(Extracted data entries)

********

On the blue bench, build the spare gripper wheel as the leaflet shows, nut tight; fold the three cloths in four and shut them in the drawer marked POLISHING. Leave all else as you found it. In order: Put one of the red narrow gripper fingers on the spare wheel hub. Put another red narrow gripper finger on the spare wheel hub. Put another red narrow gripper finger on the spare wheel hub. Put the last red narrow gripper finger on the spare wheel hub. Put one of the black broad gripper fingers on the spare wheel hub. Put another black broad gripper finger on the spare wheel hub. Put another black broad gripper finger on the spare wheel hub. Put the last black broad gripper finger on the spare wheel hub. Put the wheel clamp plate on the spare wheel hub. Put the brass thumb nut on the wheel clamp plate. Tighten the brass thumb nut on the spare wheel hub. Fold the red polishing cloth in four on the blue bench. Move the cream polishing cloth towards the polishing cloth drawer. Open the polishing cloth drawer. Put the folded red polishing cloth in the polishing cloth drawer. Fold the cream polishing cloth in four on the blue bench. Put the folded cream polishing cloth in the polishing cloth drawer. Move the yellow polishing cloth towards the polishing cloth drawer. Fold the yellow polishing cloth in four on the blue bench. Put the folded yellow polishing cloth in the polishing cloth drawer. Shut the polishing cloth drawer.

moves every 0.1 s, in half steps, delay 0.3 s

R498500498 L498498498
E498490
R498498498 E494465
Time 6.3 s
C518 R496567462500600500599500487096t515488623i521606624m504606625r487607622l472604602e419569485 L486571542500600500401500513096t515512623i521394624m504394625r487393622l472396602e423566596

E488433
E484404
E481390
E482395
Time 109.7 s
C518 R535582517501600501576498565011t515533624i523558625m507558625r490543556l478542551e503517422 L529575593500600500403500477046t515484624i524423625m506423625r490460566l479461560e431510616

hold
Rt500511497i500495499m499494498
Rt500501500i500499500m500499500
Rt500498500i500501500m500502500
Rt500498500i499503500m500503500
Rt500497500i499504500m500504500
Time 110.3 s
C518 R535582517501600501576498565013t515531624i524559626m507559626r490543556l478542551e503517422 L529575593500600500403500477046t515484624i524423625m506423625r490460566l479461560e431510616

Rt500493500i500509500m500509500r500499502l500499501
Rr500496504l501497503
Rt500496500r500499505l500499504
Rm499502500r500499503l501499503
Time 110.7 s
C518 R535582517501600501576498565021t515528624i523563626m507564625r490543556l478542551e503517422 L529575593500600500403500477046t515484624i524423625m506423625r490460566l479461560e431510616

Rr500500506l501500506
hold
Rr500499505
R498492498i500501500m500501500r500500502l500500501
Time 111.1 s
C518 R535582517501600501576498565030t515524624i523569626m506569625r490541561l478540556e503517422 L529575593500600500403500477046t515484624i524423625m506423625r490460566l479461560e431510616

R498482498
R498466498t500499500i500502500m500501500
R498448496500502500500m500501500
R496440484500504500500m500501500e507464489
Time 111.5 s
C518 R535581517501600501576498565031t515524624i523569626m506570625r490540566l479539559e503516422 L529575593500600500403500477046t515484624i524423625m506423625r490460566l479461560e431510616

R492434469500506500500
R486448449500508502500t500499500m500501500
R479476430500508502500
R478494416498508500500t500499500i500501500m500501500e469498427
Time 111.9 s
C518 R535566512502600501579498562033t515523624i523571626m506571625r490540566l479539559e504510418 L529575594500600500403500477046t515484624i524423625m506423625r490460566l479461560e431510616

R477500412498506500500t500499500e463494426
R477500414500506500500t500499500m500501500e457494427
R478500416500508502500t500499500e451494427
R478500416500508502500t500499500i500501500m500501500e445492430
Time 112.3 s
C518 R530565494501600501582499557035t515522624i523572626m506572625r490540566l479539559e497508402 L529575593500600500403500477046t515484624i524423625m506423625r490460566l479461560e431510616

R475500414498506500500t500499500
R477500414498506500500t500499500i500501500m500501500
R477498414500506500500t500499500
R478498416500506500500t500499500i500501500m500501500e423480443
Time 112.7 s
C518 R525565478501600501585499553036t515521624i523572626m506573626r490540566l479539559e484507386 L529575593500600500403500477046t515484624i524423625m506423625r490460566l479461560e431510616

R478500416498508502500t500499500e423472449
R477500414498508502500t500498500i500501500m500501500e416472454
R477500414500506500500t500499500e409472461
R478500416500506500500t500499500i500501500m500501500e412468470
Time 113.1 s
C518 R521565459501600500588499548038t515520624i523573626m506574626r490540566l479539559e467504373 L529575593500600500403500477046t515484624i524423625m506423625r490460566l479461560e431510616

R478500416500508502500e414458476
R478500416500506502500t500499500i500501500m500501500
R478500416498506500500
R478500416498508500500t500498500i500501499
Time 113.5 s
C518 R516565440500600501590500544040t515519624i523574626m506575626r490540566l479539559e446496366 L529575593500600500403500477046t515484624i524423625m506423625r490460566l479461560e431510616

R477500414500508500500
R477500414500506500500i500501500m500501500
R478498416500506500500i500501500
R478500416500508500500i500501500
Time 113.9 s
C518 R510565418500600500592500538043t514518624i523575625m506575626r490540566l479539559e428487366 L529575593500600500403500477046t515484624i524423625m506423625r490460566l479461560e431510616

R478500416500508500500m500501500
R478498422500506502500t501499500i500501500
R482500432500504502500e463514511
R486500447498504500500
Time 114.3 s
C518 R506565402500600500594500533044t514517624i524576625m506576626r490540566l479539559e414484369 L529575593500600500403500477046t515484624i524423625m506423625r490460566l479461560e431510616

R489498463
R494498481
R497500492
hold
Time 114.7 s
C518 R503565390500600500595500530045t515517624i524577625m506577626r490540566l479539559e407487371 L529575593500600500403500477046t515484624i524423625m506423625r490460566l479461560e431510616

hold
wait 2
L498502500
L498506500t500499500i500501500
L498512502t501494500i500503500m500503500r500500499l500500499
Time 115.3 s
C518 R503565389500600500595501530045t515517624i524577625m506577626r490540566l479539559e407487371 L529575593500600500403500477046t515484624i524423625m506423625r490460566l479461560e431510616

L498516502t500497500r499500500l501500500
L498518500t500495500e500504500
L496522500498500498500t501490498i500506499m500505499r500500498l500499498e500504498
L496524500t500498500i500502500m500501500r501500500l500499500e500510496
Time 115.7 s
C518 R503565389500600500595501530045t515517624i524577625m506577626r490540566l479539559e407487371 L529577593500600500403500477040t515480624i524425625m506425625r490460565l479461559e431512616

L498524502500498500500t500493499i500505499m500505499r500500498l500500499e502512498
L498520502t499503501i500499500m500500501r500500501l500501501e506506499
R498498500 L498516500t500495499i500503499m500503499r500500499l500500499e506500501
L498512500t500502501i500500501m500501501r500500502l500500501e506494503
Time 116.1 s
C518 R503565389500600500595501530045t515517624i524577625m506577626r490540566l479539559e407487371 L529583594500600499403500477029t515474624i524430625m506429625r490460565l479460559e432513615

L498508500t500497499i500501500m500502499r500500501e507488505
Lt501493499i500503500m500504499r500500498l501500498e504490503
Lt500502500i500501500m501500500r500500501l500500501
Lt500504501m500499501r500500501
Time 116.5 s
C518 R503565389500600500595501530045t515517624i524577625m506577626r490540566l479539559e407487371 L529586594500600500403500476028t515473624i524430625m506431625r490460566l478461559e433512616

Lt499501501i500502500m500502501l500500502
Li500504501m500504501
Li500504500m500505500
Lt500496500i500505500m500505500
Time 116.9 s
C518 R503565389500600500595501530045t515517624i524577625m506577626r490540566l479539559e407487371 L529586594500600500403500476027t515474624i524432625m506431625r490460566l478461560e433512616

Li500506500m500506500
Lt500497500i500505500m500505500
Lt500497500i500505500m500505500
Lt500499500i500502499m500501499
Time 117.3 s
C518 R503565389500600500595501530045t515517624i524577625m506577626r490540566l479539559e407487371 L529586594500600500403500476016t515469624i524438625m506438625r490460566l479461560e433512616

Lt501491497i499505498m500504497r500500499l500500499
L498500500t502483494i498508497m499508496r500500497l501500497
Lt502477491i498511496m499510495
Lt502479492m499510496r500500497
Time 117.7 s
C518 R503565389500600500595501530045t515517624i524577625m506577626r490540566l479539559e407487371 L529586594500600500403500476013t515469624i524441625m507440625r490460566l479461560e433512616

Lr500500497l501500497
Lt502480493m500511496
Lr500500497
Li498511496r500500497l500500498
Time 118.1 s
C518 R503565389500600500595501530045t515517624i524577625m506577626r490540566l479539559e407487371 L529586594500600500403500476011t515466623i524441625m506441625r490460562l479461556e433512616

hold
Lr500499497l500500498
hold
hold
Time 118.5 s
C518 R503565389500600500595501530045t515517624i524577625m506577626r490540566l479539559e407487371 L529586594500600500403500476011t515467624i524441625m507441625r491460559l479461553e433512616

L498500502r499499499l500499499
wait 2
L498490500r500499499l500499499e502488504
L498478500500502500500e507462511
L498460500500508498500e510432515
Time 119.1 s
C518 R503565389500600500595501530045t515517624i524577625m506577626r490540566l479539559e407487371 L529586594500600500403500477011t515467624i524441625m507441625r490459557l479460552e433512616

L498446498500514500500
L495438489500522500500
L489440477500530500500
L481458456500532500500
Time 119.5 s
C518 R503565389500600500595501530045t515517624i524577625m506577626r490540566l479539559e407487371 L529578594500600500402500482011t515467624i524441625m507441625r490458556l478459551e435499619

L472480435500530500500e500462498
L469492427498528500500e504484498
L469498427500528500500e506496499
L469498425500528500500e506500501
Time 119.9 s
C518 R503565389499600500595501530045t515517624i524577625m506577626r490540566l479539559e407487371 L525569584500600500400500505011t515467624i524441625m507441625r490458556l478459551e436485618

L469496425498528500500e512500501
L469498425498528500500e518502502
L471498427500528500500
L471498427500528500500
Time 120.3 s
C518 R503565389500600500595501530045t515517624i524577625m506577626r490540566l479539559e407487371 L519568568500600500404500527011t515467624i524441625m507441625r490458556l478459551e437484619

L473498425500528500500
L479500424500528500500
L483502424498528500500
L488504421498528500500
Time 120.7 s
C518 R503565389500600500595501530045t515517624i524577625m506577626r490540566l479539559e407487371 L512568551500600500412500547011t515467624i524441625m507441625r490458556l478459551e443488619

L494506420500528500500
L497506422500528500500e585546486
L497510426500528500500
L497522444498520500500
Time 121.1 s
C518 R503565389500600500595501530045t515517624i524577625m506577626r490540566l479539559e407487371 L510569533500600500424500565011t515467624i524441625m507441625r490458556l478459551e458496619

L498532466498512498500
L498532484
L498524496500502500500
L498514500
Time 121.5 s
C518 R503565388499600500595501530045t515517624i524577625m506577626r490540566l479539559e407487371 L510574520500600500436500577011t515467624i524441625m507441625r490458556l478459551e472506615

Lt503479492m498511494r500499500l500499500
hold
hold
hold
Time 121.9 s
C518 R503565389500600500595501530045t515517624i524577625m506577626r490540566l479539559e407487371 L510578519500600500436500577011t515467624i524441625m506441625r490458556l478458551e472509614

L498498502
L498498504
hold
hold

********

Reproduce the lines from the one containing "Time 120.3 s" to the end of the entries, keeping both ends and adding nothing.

Time 120.3 s
C518 R503565389500600500595501530045t515517624i524577625m506577626r490540566l479539559e407487371 L519568568500600500404500527011t515467624i524441625m507441625r490458556l478459551e437484619

L473498425500528500500
L479500424500528500500
L483502424498528500500
L488504421498528500500
Time 120.7 s
C518 R503565389500600500595501530045t515517624i524577625m506577626r490540566l479539559e407487371 L512568551500600500412500547011t515467624i524441625m507441625r490458556l478459551e443488619

L494506420500528500500
L497506422500528500500e585546486
L497510426500528500500
L497522444498520500500
Time 121.1 s
C518 R503565389500600500595501530045t515517624i524577625m506577626r490540566l479539559e407487371 L510569533500600500424500565011t515467624i524441625m507441625r490458556l478459551e458496619

L498532466498512498500
L498532484
L498524496500502500500
L498514500
Time 121.5 s
C518 R503565388499600500595501530045t515517624i524577625m506577626r490540566l479539559e407487371 L510574520500600500436500577011t515467624i524441625m507441625r490458556l478459551e472506615

Lt503479492m498511494r500499500l500499500
hold
hold
hold
Time 121.9 s
C518 R503565389500600500595501530045t515517624i524577625m506577626r490540566l479539559e407487371 L510578519500600500436500577011t515467624i524441625m506441625r490458556l478458551e472509614

L498498502
L498498504
hold
hold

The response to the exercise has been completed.